As we have mentioned before, one of the missions of nutrients is to provide energy. This energy is translated into the synthesis of a fundamental compound in all energy processes: Adenosine Triphosphate. ATP is involved in a multitude of processes such as digestion, muscle contraction, transmission of the nerve impulse, cardiac contraction, protein synthesis. For this, this molecule loses its phosphate groups, transforming into adenosine diphosphate (ADP) and adenosine monophosphate (AMP). Therefore, the presence of ATP in a system is indicative of an optimal energy state, while the presence of ADP or AMP would be related to a process of energy expenditure.
ATP can be resynthesized through the metabolism or oxidation of nutrients. The metabolism of carbohydrates is known as “Glycolysis”.
Carbohydrates can synthesize ATP anaerobically (2 ATP) or aerobically (36 ATP). The starting product is glucose, which can be stored in the form of glycogen in the muscle and in the liver. Glucose undergoes a series of 10 metabolic reactions in the cytosol of cells, known as glycolysis. This process yields 2 ATP and gives pyruvate as the final product.
If the energy requirement is fast, pyruvate can become lactate through the reaction catalyzed by lactate dehydrogenase, this being an anaerobic process. Lactate is toxic to the muscle cell, since its accumulation would acidify its cytosol and could compromise muscle contraction.
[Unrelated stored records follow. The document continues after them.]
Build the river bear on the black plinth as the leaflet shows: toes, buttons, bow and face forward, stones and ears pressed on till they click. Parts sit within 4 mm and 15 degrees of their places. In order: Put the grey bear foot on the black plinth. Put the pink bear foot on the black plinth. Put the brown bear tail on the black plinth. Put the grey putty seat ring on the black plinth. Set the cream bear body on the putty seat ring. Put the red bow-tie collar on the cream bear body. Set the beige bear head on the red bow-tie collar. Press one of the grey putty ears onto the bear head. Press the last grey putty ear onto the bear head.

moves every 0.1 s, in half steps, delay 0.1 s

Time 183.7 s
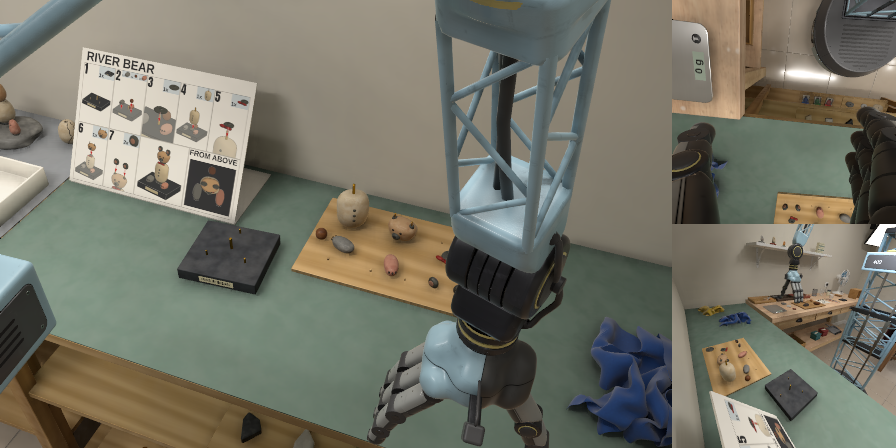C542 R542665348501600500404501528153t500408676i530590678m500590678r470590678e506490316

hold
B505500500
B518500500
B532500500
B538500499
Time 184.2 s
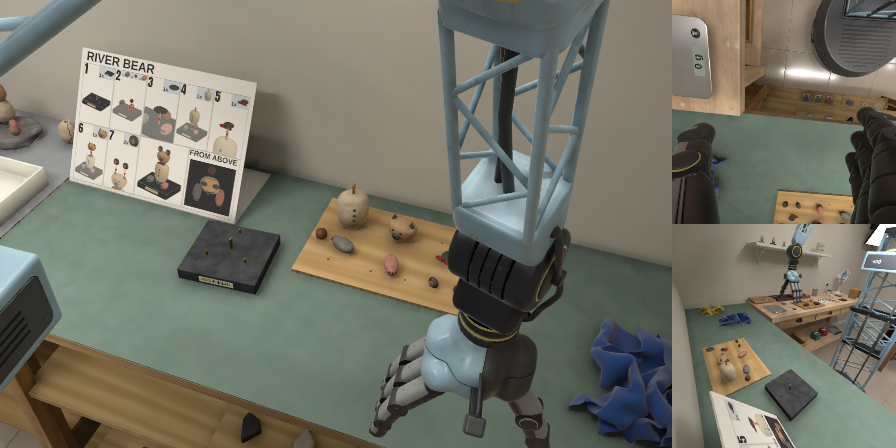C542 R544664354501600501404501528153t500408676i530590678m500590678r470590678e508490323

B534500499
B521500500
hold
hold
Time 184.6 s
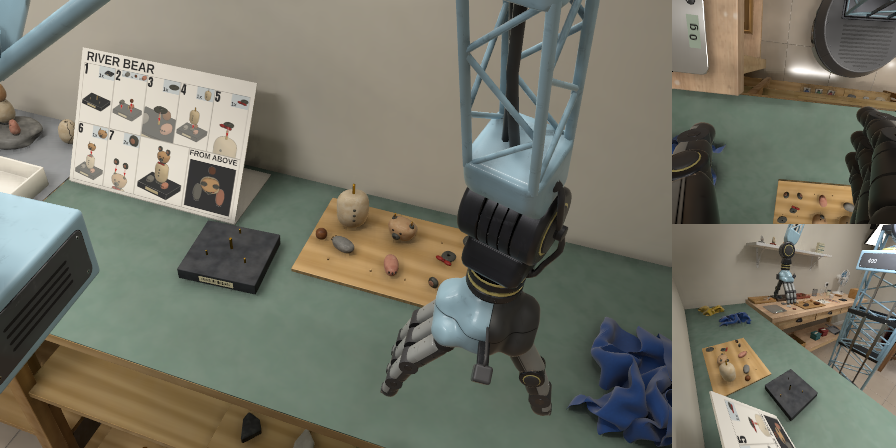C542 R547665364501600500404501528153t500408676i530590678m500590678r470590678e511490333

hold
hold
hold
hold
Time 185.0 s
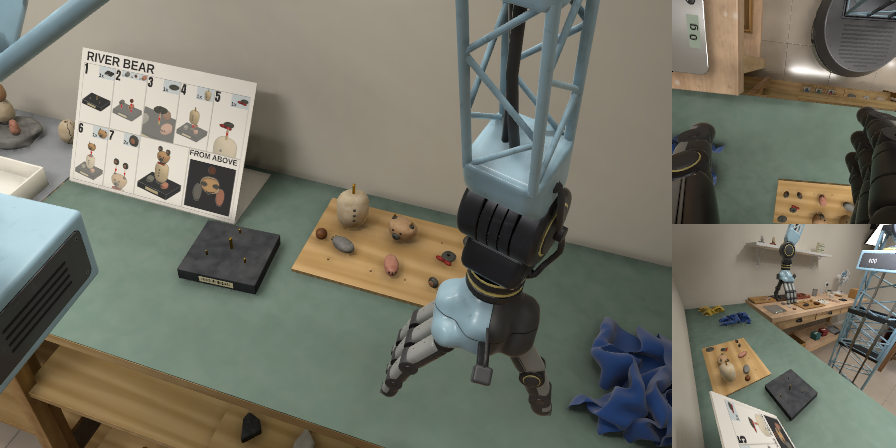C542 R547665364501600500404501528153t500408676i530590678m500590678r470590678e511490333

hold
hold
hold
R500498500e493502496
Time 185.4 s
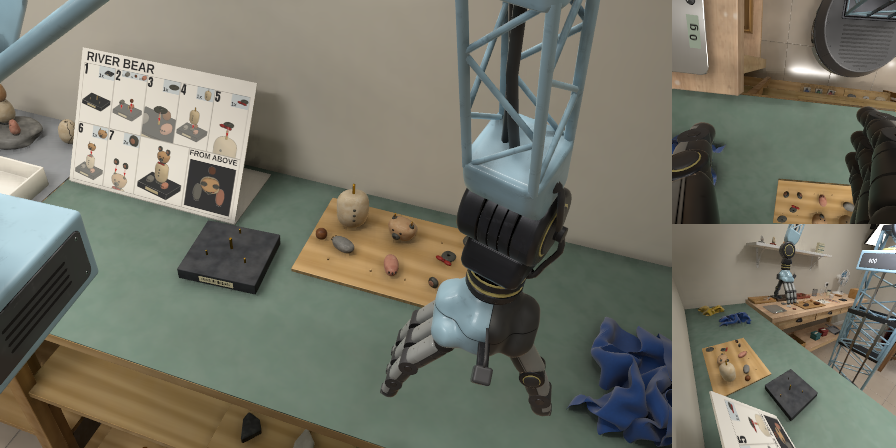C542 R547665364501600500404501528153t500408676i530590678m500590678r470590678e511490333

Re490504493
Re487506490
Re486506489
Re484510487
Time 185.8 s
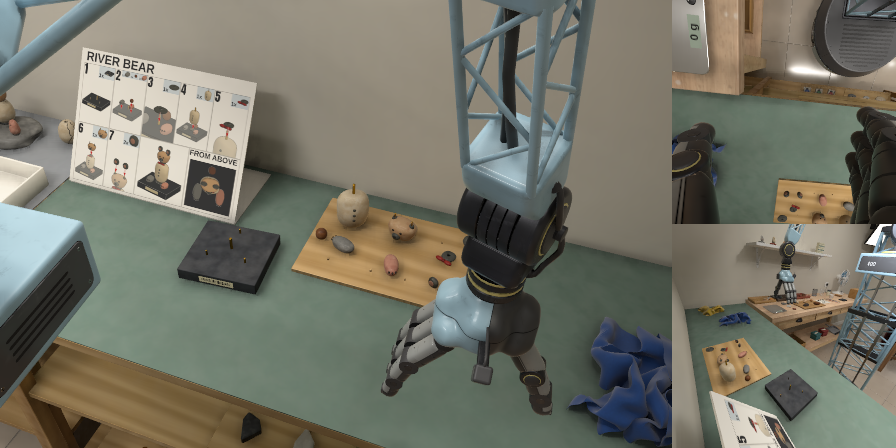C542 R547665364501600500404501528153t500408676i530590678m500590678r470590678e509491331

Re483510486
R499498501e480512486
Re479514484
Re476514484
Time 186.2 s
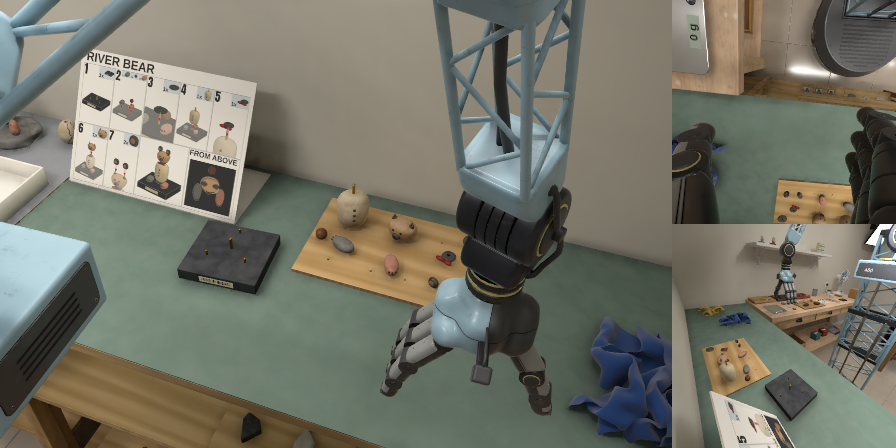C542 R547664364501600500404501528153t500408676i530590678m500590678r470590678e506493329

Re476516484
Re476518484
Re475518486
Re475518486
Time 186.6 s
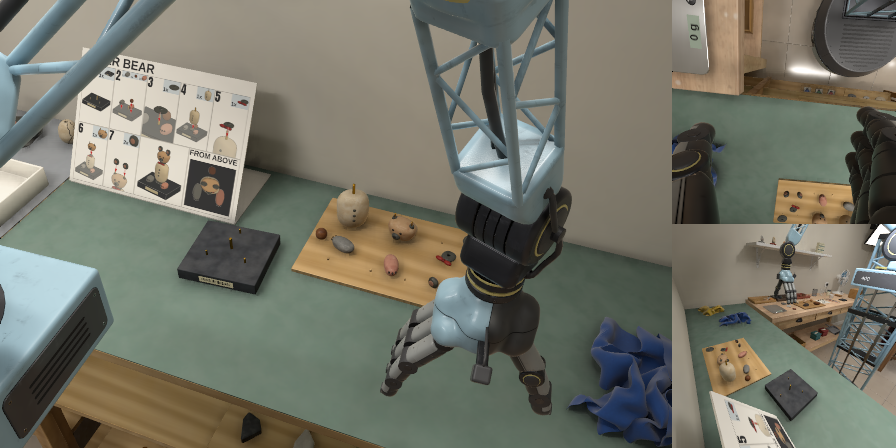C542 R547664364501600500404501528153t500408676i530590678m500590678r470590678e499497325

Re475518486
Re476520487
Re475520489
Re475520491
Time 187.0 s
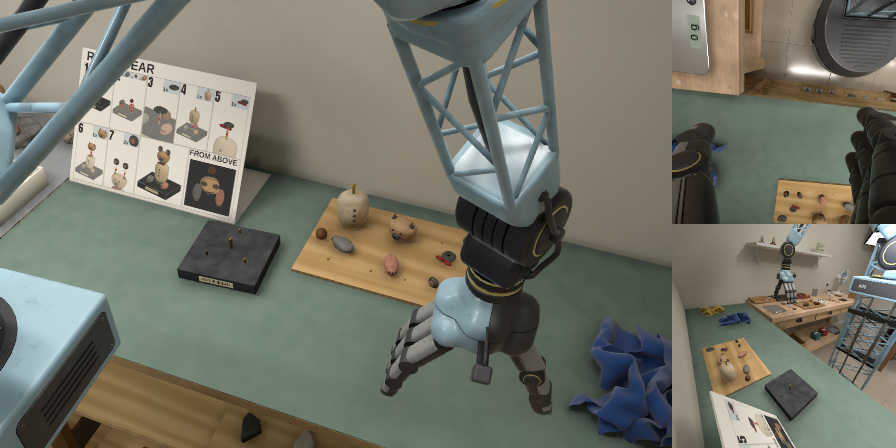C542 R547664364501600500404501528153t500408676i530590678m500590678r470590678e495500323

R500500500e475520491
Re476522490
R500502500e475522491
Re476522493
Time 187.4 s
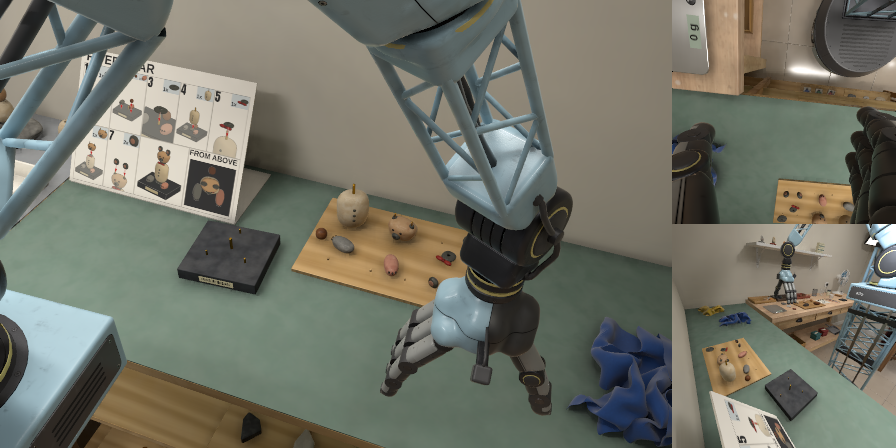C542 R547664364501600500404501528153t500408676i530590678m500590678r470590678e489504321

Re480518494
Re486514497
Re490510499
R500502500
The liver is responsible for recycling this lactate and that produced naturally by red blood cells, transforming it into glucose.
If energy requirements are not immediate, pyruvate can enter the mitochondrial Krebs cycle and generate much more ATP. This process requires the presence of oxygen (aerobic) and can provide the most energy during moderate effort.
Lipids always require the presence of oxygen to synthesize ATP, that is, they always work aerobically. The starting products are triglycerides made up of a glycerol molecule that is esterified with 3 fatty acid molecules.
Triglycerides are stored mainly in adipose tissue and are mobilized when needed to provide energy. For this, they are dismantled in glycerol and the 3 fatty acids.
Glycerol is incorporated into the glycolytic pathway, while fatty acids are oxidized in the mitochondria in a process called Beta-oxidation that, through the Krebs cycle, allows obtaining a large amount of metabolic energy: 460 ATP.
During aerobic exercise, fats can provide between 30-80% of energy, depending on the degree of training of the athlete. Their limitation lies in the fact that they always require the presence of carbohydrates to oxidize, since these provide intermediates in the Krebs cycle so that it can work more quickly.
Therefore, should we take Carnitine supplements?
Yes, finally proteins, although they have always been attributed a structural function, can also, under very special conditions, generate metabolic intermediates that can be incorporated into ATP production routes.
The starting product would be the amino acids themselves, either those found in certain proteins or those that are stored in specific tissue reserves. Some of these amino acids that can be incorporated into energy production pathways are leucine, isoleucine, valine, glutamine or aspartic among others. The first operation is to eliminate the (toxic) amino group from the amino acid structure, making it a compound that can now access various metabolic pathways. This process of removing the amino group is called transamination.